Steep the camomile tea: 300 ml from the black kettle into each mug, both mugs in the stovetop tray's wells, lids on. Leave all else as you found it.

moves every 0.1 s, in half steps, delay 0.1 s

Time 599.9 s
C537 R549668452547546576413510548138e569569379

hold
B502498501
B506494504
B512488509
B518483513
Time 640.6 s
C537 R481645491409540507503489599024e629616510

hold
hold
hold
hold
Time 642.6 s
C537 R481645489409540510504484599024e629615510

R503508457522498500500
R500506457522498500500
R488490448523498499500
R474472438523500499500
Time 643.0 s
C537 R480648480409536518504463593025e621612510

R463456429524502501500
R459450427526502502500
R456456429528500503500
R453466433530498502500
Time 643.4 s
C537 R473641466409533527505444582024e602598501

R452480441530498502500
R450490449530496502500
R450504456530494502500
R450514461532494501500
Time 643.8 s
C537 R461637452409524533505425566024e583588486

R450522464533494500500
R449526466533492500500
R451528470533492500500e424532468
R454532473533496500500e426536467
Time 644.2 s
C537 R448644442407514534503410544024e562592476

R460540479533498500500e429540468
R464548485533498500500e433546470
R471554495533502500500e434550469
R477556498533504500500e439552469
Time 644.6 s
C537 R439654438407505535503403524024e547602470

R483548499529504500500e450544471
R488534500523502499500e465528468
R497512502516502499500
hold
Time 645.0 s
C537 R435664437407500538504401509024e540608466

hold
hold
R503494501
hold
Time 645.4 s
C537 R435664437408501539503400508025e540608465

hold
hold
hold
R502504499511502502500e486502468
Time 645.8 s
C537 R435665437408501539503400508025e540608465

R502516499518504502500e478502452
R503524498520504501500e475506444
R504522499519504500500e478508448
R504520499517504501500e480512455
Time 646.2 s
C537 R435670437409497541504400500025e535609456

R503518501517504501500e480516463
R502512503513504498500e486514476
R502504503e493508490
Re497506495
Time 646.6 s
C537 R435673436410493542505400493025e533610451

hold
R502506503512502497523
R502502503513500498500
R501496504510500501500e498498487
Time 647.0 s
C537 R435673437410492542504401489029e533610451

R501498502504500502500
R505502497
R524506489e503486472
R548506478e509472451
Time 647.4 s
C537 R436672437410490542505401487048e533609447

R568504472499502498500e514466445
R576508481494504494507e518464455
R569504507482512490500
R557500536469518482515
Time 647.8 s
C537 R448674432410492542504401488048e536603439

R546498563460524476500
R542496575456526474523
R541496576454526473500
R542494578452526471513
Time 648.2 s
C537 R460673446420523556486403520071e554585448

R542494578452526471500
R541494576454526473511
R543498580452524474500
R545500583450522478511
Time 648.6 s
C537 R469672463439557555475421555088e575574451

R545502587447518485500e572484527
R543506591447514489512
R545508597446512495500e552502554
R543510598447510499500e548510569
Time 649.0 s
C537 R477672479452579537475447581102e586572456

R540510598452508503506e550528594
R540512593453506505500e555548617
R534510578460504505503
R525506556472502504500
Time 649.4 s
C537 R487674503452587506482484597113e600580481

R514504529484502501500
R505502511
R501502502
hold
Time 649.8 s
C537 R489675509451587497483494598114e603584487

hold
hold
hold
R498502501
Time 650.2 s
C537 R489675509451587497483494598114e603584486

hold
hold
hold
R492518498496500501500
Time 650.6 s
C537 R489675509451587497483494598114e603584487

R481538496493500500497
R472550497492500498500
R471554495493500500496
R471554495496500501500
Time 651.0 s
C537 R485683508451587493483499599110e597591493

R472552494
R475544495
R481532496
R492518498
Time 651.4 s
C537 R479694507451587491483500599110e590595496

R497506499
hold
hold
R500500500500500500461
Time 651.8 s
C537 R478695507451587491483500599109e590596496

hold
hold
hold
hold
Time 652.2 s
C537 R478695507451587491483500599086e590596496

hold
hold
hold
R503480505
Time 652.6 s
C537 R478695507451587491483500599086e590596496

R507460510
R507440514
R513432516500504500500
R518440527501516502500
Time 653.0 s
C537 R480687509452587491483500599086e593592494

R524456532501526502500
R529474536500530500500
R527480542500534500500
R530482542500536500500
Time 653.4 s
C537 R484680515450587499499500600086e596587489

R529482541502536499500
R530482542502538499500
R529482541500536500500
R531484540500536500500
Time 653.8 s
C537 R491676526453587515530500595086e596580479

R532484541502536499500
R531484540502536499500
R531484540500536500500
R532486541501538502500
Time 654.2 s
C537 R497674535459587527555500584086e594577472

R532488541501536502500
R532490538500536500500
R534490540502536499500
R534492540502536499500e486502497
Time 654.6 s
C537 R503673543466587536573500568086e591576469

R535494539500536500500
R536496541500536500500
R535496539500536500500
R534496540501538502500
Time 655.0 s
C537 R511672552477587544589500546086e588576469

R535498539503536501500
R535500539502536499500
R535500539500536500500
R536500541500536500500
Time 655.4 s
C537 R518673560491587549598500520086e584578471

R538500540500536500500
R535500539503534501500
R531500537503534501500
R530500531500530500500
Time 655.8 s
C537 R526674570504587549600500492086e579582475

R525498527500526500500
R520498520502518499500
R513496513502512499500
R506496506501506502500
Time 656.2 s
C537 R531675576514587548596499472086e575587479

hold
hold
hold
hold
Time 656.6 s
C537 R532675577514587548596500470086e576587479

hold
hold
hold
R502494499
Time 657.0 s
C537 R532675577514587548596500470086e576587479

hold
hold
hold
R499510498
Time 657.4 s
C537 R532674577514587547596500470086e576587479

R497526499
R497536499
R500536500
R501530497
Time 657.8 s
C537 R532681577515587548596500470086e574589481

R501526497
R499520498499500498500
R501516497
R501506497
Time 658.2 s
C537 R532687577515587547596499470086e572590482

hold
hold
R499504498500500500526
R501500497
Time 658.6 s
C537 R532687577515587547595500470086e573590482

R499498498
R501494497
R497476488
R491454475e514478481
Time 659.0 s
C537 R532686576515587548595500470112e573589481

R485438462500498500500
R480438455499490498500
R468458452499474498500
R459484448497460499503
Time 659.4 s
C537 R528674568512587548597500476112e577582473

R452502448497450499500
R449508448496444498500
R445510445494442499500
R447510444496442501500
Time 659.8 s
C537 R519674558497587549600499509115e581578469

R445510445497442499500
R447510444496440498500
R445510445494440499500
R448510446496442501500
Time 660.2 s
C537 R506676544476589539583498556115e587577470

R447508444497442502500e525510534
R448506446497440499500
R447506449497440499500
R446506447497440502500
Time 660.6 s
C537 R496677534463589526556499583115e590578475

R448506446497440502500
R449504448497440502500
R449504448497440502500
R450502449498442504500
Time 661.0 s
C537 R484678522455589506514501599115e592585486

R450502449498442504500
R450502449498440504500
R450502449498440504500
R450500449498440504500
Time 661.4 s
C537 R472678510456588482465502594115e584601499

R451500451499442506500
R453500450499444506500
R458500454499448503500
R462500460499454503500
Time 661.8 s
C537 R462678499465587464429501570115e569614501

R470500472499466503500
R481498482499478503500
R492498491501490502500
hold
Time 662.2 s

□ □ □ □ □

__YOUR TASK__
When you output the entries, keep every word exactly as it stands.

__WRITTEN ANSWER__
Steep the camomile tea: 300 ml from the black kettle into each mug, both mugs in the stovetop tray's wells, lids on. Leave all else as you found it.

moves every 0.1 s, in half steps, delay 0.1 s

Time 599.9 s
C537 R549668452547546576413510548138e569569379

hold
B502498501
B506494504
B512488509
B518483513
Time 640.6 s
C537 R481645491409540507503489599024e629616510

hold
hold
hold
hold
Time 642.6 s
C537 R481645489409540510504484599024e629615510

R503508457522498500500
R500506457522498500500
R488490448523498499500
R474472438523500499500
Time 643.0 s
C537 R480648480409536518504463593025e621612510

R463456429524502501500
R459450427526502502500
R456456429528500503500
R453466433530498502500
Time 643.4 s
C537 R473641466409533527505444582024e602598501

R452480441530498502500
R450490449530496502500
R450504456530494502500
R450514461532494501500
Time 643.8 s
C537 R461637452409524533505425566024e583588486

R450522464533494500500
R449526466533492500500
R451528470533492500500e424532468
R454532473533496500500e426536467
Time 644.2 s
C537 R448644442407514534503410544024e562592476

R460540479533498500500e429540468
R464548485533498500500e433546470
R471554495533502500500e434550469
R477556498533504500500e439552469
Time 644.6 s
C537 R439654438407505535503403524024e547602470

R483548499529504500500e450544471
R488534500523502499500e465528468
R497512502516502499500
hold
Time 645.0 s
C537 R435664437407500538504401509024e540608466

hold
hold
R503494501
hold
Time 645.4 s
C537 R435664437408501539503400508025e540608465

hold
hold
hold
R502504499511502502500e486502468
Time 645.8 s
C537 R435665437408501539503400508025e540608465

R502516499518504502500e478502452
R503524498520504501500e475506444
R504522499519504500500e478508448
R504520499517504501500e480512455
Time 646.2 s
C537 R435670437409497541504400500025e535609456

R503518501517504501500e480516463
R502512503513504498500e486514476
R502504503e493508490
Re497506495
Time 646.6 s
C537 R435673436410493542505400493025e533610451

hold
R502506503512502497523
R502502503513500498500
R501496504510500501500e498498487
Time 647.0 s
C537 R435673437410492542504401489029e533610451

R501498502504500502500
R505502497
R524506489e503486472
R548506478e509472451
Time 647.4 s
C537 R436672437410490542505401487048e533609447

R568504472499502498500e514466445
R576508481494504494507e518464455
R569504507482512490500
R557500536469518482515
Time 647.8 s
C537 R448674432410492542504401488048e536603439

R546498563460524476500
R542496575456526474523
R541496576454526473500
R542494578452526471513
Time 648.2 s
C537 R460673446420523556486403520071e554585448

R542494578452526471500
R541494576454526473511
R543498580452524474500
R545500583450522478511
Time 648.6 s
C537 R469672463439557555475421555088e575574451

R545502587447518485500e572484527
R543506591447514489512
R545508597446512495500e552502554
R543510598447510499500e548510569
Time 649.0 s
C537 R477672479452579537475447581102e586572456

R540510598452508503506e550528594
R540512593453506505500e555548617
R534510578460504505503
R525506556472502504500
Time 649.4 s
C537 R487674503452587506482484597113e600580481

R514504529484502501500
R505502511
R501502502
hold
Time 649.8 s
C537 R489675509451587497483494598114e603584487

hold
hold
hold
R498502501
Time 650.2 s
C537 R489675509451587497483494598114e603584486

hold
hold
hold
R492518498496500501500
Time 650.6 s
C537 R489675509451587497483494598114e603584487

R481538496493500500497
R472550497492500498500
R471554495493500500496
R471554495496500501500
Time 651.0 s
C537 R485683508451587493483499599110e597591493

R472552494
R475544495
R481532496
R492518498
Time 651.4 s
C537 R479694507451587491483500599110e590595496

R497506499
hold
hold
R500500500500500500461
Time 651.8 s
C537 R478695507451587491483500599109e590596496

hold
hold
hold
hold
Time 652.2 s
C537 R478695507451587491483500599086e590596496

hold
hold
hold
R503480505
Time 652.6 s
C537 R478695507451587491483500599086e590596496

R507460510
R507440514
R513432516500504500500
R518440527501516502500
Time 653.0 s
C537 R480687509452587491483500599086e593592494

R524456532501526502500
R529474536500530500500
R527480542500534500500
R530482542500536500500
Time 653.4 s
C537 R484680515450587499499500600086e596587489

R529482541502536499500
R530482542502538499500
R529482541500536500500
R531484540500536500500
Time 653.8 s
C537 R491676526453587515530500595086e596580479

R532484541502536499500
R531484540502536499500
R531484540500536500500
R532486541501538502500
Time 654.2 s
C537 R497674535459587527555500584086e594577472

R532488541501536502500
R532490538500536500500
R534490540502536499500
R534492540502536499500e486502497
Time 654.6 s
C537 R503673543466587536573500568086e591576469

R535494539500536500500
R536496541500536500500
R535496539500536500500
R534496540501538502500
Time 655.0 s
C537 R511672552477587544589500546086e588576469

R535498539503536501500
R535500539502536499500
R535500539500536500500
R536500541500536500500
Time 655.4 s
C537 R518673560491587549598500520086e584578471

R538500540500536500500
R535500539503534501500
R531500537503534501500
R530500531500530500500
Time 655.8 s
C537 R526674570504587549600500492086e579582475

R525498527500526500500
R520498520502518499500
R513496513502512499500
R506496506501506502500
Time 656.2 s
C537 R531675576514587548596499472086e575587479

hold
hold
hold
hold
Time 656.6 s
C537 R532675577514587548596500470086e576587479

hold
hold
hold
R502494499
Time 657.0 s
C537 R532675577514587548596500470086e576587479

hold
hold
hold
R499510498
Time 657.4 s
C537 R532674577514587547596500470086e576587479

R497526499
R497536499
R500536500
R501530497
Time 657.8 s
C537 R532681577515587548596500470086e574589481

R501526497
R499520498499500498500
R501516497
R501506497
Time 658.2 s
C537 R532687577515587547596499470086e572590482

hold
hold
R499504498500500500526
R501500497
Time 658.6 s
C537 R532687577515587547595500470086e573590482

R499498498
R501494497
R497476488
R491454475e514478481
Time 659.0 s
C537 R532686576515587548595500470112e573589481

R485438462500498500500
R480438455499490498500
R468458452499474498500
R459484448497460499503
Time 659.4 s
C537 R528674568512587548597500476112e577582473

R452502448497450499500
R449508448496444498500
R445510445494442499500
R447510444496442501500
Time 659.8 s
C537 R519674558497587549600499509115e581578469

R445510445497442499500
R447510444496440498500
R445510445494440499500
R448510446496442501500
Time 660.2 s
C537 R506676544476589539583498556115e587577470

R447508444497442502500e525510534
R448506446497440499500
R447506449497440499500
R446506447497440502500
Time 660.6 s
C537 R496677534463589526556499583115e590578475

R448506446497440502500
R449504448497440502500
R449504448497440502500
R450502449498442504500
Time 661.0 s
C537 R484678522455589506514501599115e592585486

R450502449498442504500
R450502449498440504500
R450502449498440504500
R450500449498440504500
Time 661.4 s
C537 R472678510456588482465502594115e584601499

R451500451499442506500
R453500450499444506500
R458500454499448503500
R462500460499454503500
Time 661.8 s
C537 R462678499465587464429501570115e569614501

R470500472499466503500
R481498482499478503500
R492498491501490502500
hold
Time 662.2 s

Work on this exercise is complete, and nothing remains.